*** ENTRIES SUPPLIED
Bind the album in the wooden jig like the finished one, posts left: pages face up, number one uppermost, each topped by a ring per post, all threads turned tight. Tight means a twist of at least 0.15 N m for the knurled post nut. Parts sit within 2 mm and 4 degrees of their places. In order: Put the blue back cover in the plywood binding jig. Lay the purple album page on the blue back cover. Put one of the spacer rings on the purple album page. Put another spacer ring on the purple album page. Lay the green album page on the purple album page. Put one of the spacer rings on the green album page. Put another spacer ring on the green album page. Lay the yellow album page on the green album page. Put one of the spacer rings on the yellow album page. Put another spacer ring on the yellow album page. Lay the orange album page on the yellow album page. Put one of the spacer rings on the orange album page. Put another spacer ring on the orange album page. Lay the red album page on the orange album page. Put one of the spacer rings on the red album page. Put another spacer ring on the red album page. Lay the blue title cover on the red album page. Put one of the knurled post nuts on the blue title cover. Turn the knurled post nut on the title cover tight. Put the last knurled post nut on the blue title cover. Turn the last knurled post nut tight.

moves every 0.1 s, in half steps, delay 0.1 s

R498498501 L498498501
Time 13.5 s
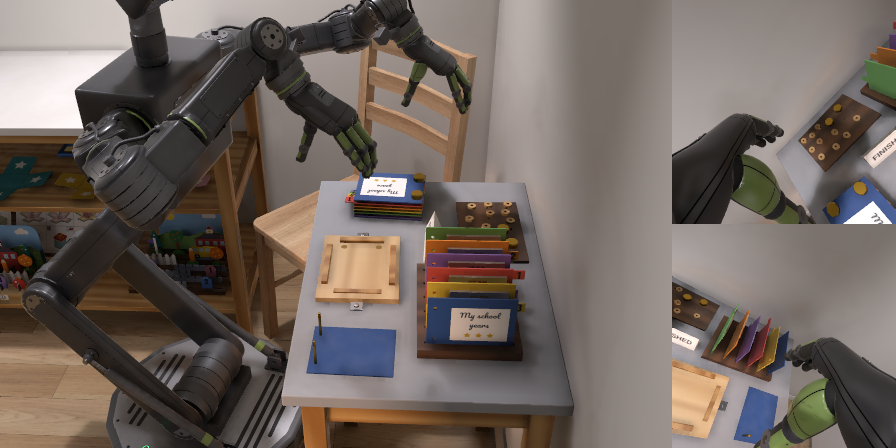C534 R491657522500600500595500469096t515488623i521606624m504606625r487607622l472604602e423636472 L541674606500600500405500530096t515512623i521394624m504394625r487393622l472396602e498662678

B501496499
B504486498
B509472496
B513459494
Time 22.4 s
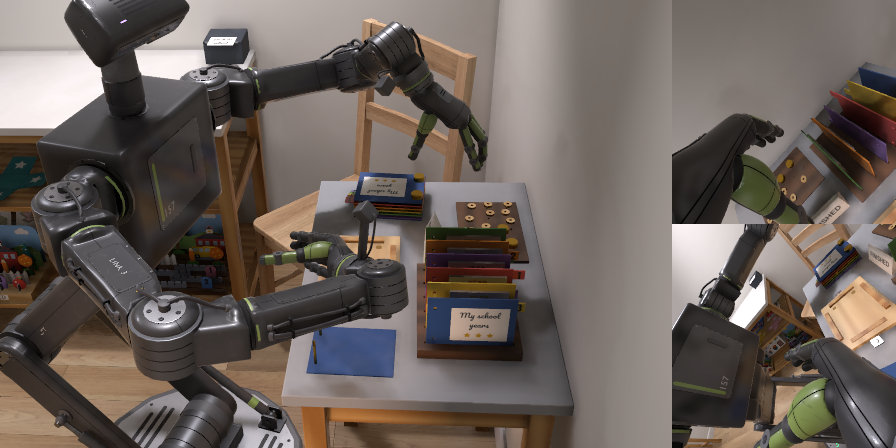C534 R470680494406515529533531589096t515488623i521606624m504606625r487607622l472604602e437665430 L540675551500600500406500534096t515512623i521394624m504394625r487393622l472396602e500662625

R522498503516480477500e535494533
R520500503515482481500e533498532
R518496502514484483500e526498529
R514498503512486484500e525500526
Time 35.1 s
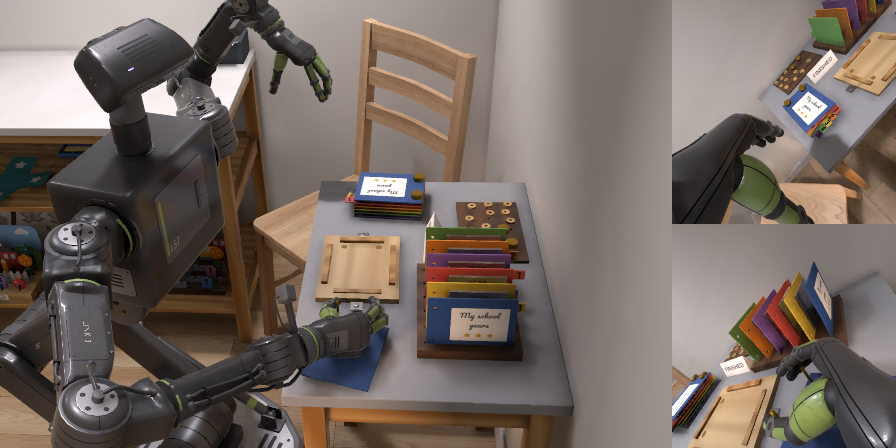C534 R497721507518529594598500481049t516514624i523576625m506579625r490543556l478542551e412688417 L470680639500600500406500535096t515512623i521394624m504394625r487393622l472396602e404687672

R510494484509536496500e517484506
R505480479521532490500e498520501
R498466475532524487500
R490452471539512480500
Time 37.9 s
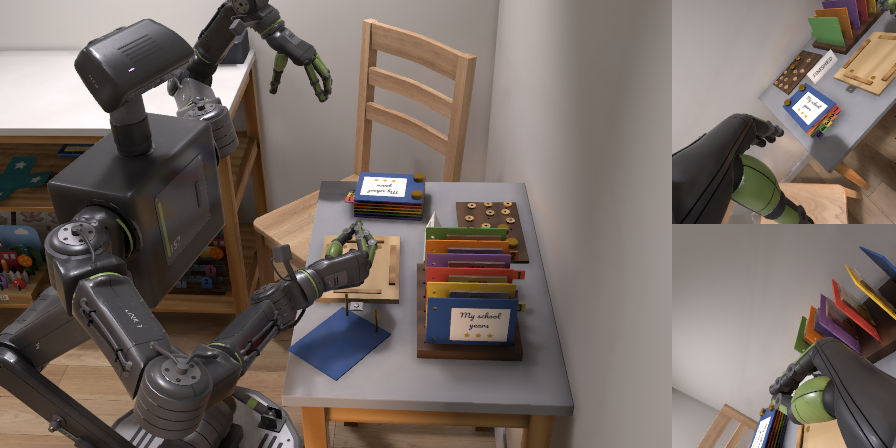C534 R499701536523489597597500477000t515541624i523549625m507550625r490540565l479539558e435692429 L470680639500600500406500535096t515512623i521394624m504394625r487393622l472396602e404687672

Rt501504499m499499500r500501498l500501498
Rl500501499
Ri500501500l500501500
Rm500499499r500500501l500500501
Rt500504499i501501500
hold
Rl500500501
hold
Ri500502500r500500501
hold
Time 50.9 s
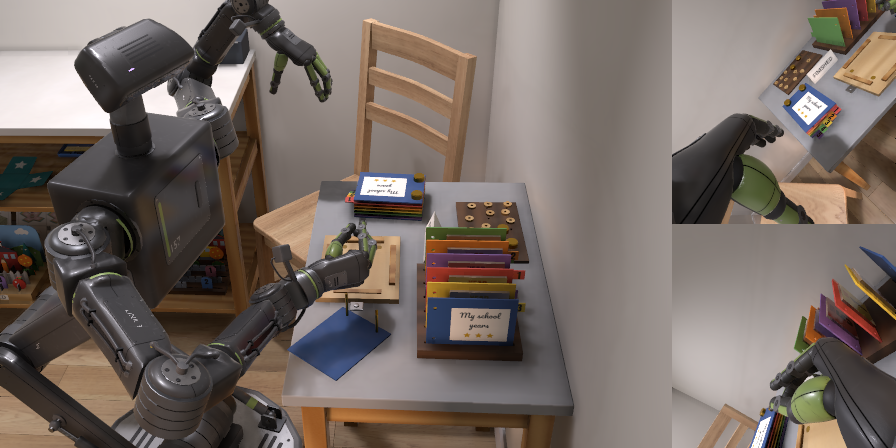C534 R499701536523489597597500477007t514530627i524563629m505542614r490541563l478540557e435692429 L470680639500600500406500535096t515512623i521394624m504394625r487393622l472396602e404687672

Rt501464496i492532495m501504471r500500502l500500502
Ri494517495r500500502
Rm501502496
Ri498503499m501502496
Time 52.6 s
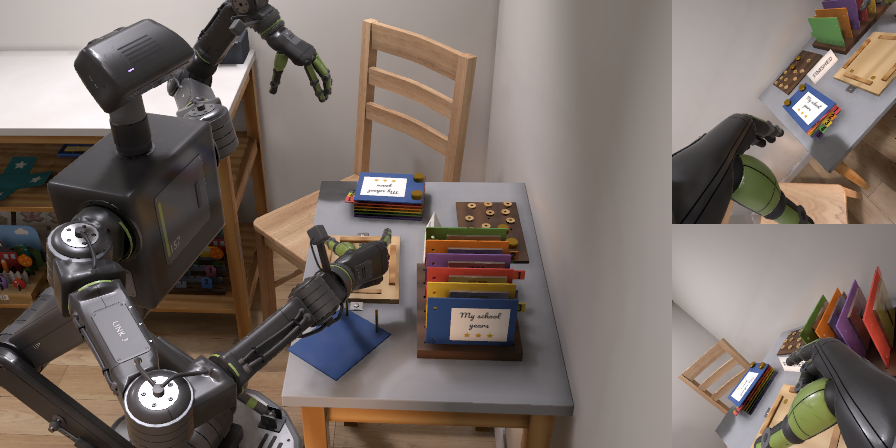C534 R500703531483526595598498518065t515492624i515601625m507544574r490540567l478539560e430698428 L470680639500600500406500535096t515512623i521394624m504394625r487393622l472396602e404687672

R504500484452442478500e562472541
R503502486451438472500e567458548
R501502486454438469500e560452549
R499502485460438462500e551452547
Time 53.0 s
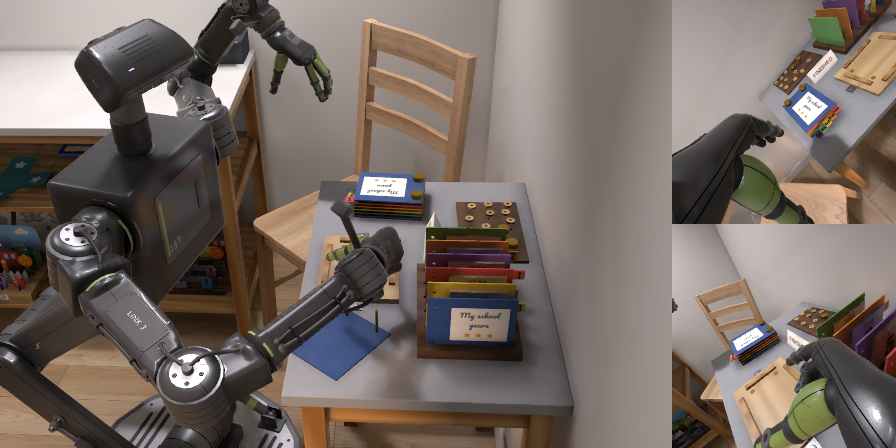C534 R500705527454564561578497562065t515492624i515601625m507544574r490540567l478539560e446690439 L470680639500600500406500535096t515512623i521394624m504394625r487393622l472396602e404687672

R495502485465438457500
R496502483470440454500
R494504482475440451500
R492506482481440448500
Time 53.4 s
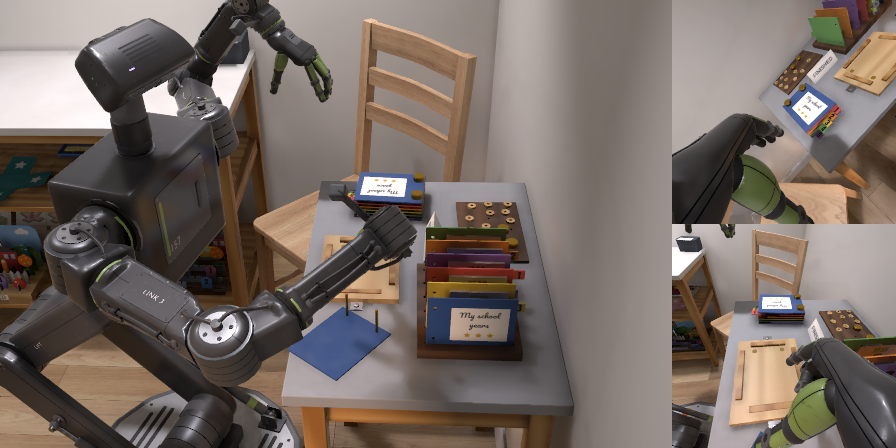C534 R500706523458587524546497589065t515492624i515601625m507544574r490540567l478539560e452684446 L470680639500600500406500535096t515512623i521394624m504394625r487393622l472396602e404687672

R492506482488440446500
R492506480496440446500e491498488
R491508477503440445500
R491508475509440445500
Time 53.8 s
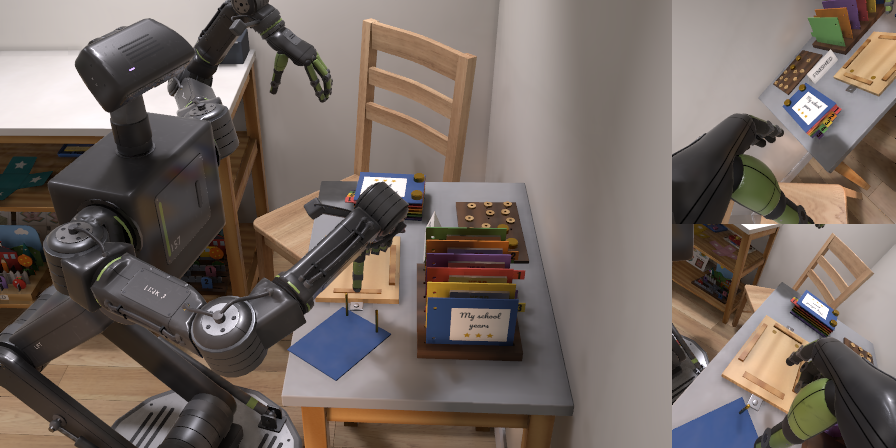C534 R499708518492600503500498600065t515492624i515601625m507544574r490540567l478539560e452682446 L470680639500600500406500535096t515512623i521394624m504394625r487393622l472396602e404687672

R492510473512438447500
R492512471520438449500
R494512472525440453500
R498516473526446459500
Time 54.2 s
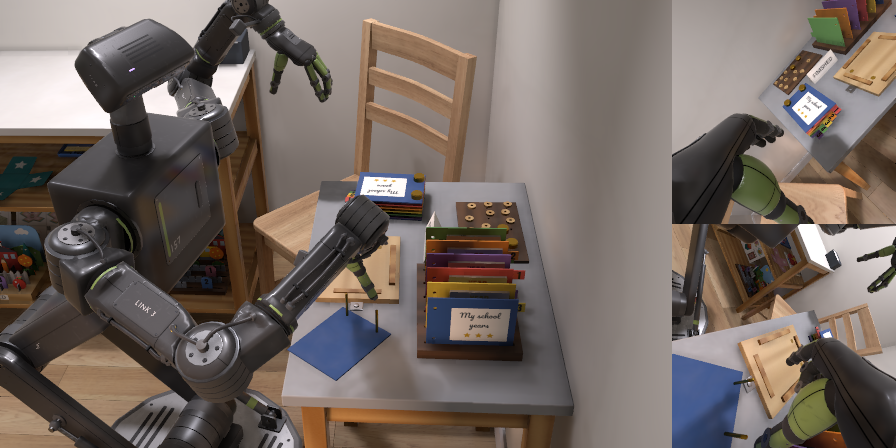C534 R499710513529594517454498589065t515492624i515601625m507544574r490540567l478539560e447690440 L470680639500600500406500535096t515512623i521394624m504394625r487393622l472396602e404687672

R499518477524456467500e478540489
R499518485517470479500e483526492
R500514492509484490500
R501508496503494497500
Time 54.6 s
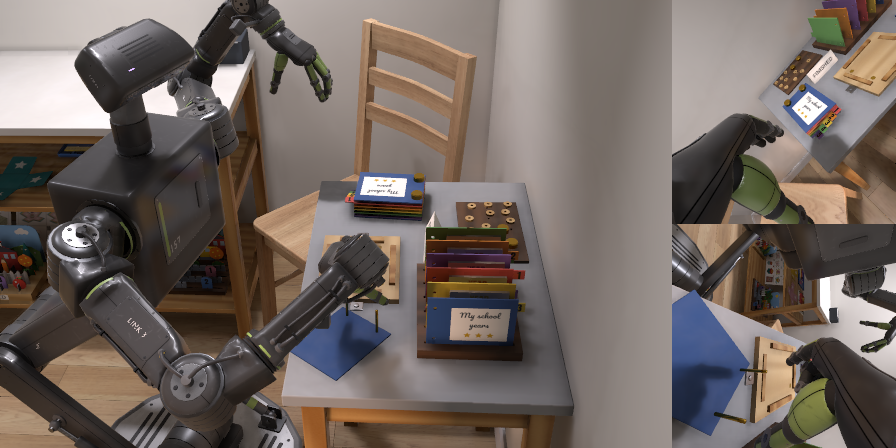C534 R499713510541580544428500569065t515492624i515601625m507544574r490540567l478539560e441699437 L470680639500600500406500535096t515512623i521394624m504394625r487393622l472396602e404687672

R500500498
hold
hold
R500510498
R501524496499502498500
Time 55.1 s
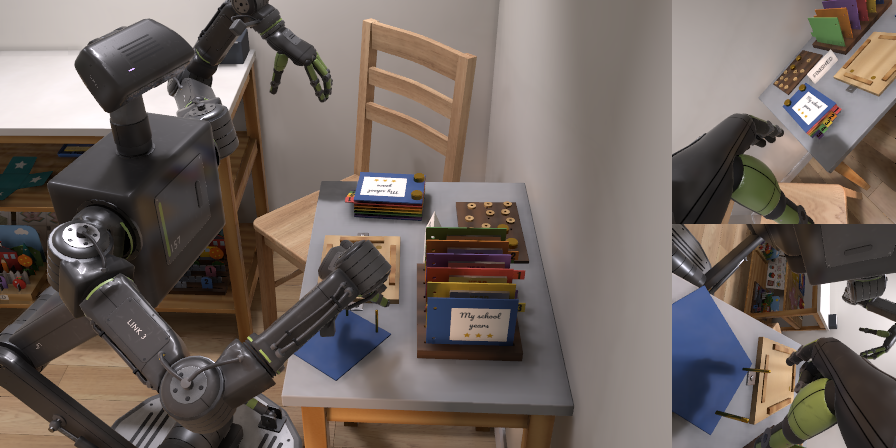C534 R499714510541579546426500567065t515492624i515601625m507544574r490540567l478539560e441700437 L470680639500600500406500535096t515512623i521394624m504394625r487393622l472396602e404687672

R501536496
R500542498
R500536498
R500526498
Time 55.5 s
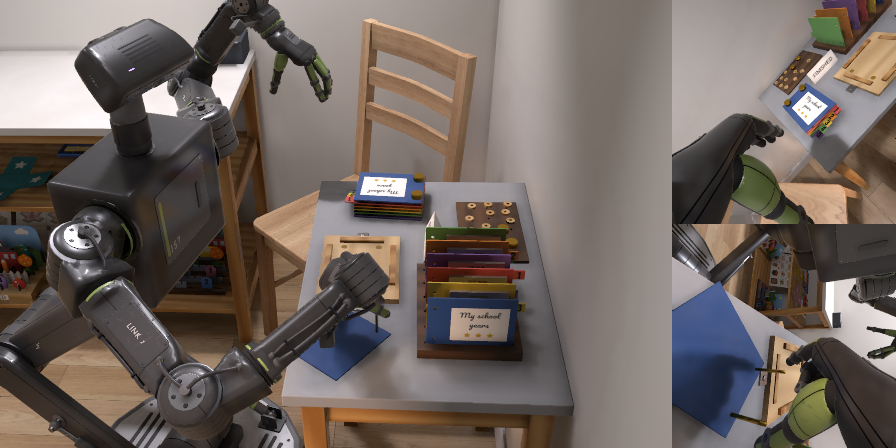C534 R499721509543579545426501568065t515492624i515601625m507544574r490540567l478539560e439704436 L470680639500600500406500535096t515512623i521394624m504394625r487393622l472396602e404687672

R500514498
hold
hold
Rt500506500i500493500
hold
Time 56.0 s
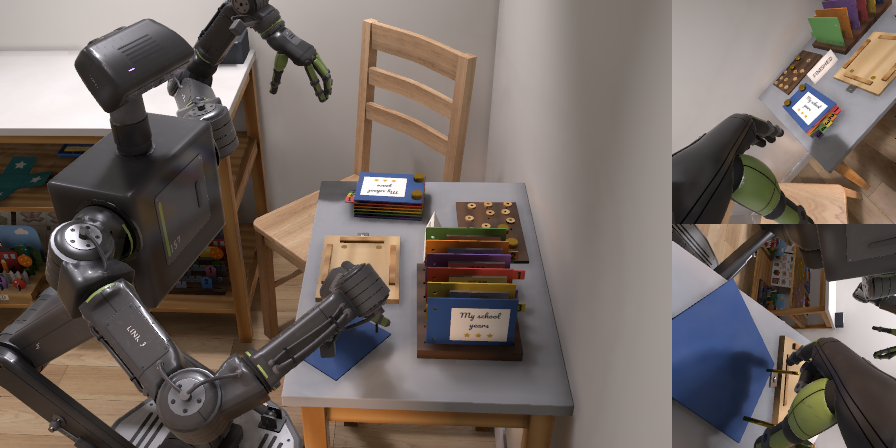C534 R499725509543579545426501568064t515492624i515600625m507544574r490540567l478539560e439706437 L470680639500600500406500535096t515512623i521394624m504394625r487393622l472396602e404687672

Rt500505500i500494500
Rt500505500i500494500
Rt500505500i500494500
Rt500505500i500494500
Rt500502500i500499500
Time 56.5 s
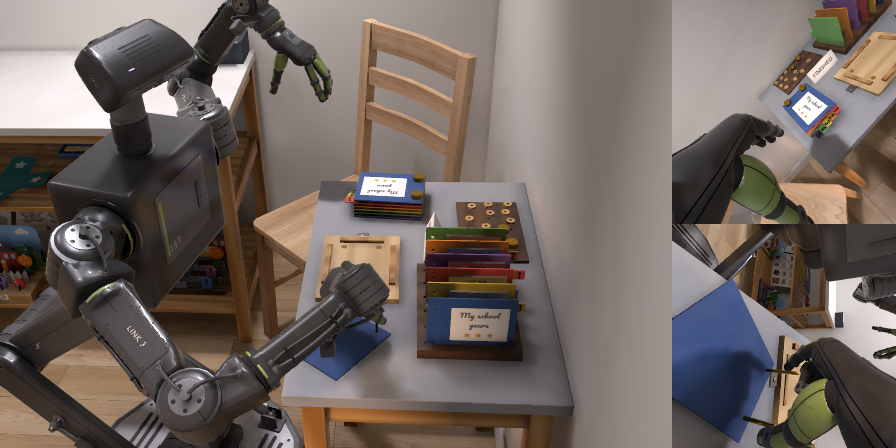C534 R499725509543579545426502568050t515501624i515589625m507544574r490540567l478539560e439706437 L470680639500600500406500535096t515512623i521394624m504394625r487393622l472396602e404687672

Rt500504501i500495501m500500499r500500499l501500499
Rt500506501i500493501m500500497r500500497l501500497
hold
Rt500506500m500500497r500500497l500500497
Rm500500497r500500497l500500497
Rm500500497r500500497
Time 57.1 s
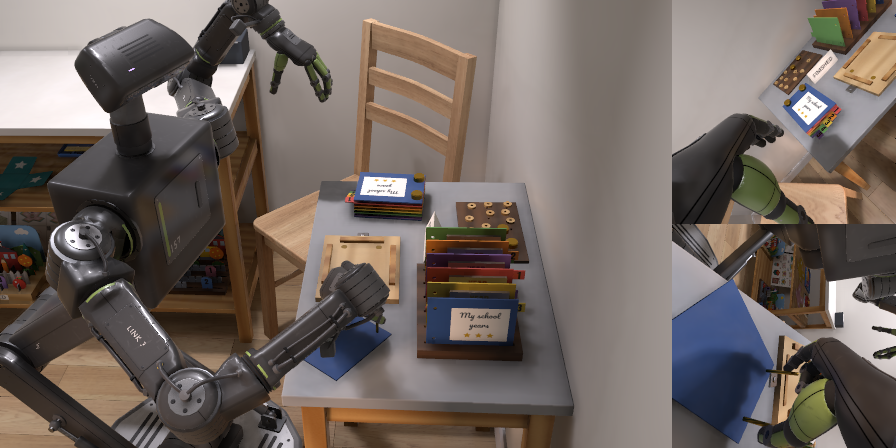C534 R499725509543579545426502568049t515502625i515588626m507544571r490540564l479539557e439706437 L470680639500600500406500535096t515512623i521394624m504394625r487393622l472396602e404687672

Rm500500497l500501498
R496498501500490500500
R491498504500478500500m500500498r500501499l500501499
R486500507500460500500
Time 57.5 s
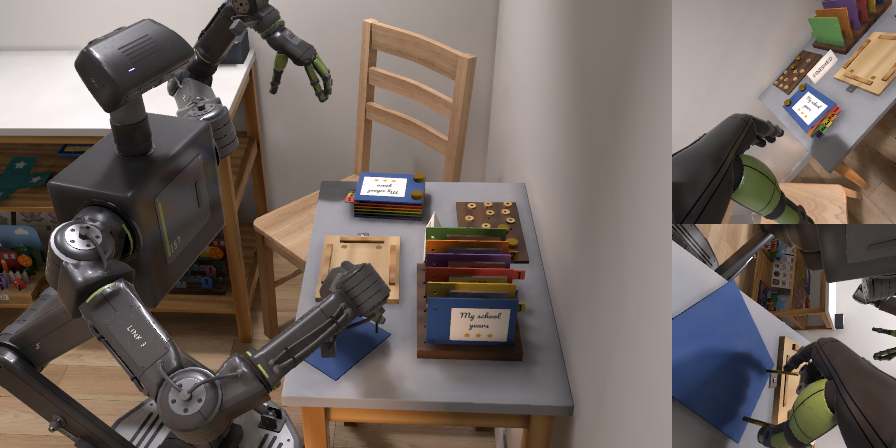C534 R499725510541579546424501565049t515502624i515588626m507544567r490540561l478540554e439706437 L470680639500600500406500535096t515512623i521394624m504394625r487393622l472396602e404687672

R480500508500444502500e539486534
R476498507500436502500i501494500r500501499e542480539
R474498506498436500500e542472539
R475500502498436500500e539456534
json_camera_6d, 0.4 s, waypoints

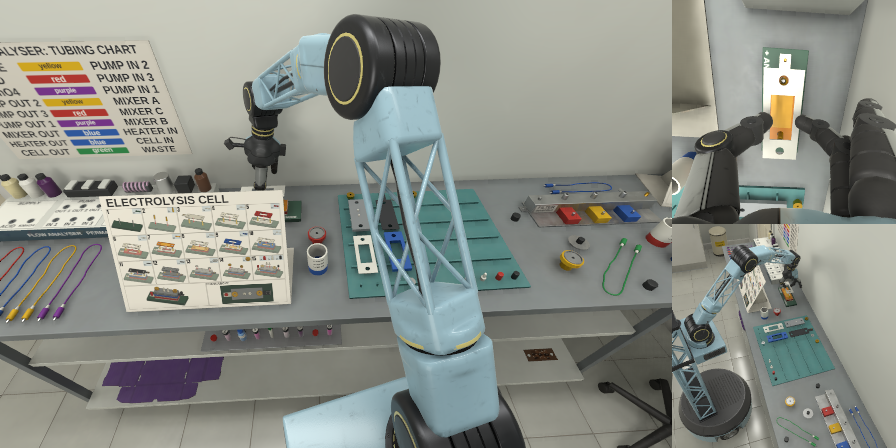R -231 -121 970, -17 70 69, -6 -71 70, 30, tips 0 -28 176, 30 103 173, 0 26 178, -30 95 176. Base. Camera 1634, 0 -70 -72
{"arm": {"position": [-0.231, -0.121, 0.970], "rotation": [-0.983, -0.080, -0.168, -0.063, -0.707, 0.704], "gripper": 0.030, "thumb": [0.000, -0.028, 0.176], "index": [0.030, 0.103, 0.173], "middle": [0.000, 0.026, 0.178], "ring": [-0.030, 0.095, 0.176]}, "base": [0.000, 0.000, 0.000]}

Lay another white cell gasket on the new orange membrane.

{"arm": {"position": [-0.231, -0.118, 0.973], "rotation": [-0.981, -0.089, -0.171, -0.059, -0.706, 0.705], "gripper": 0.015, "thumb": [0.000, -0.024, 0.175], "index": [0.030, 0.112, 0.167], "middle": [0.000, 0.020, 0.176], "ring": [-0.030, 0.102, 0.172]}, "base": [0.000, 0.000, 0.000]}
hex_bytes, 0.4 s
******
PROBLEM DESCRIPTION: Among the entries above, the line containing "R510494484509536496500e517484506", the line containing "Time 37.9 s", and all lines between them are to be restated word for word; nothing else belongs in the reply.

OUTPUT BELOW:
R510494484509536496500e517484506
R505480479521532490500e498520501
R498466475532524487500
R490452471539512480500
Time 37.9 s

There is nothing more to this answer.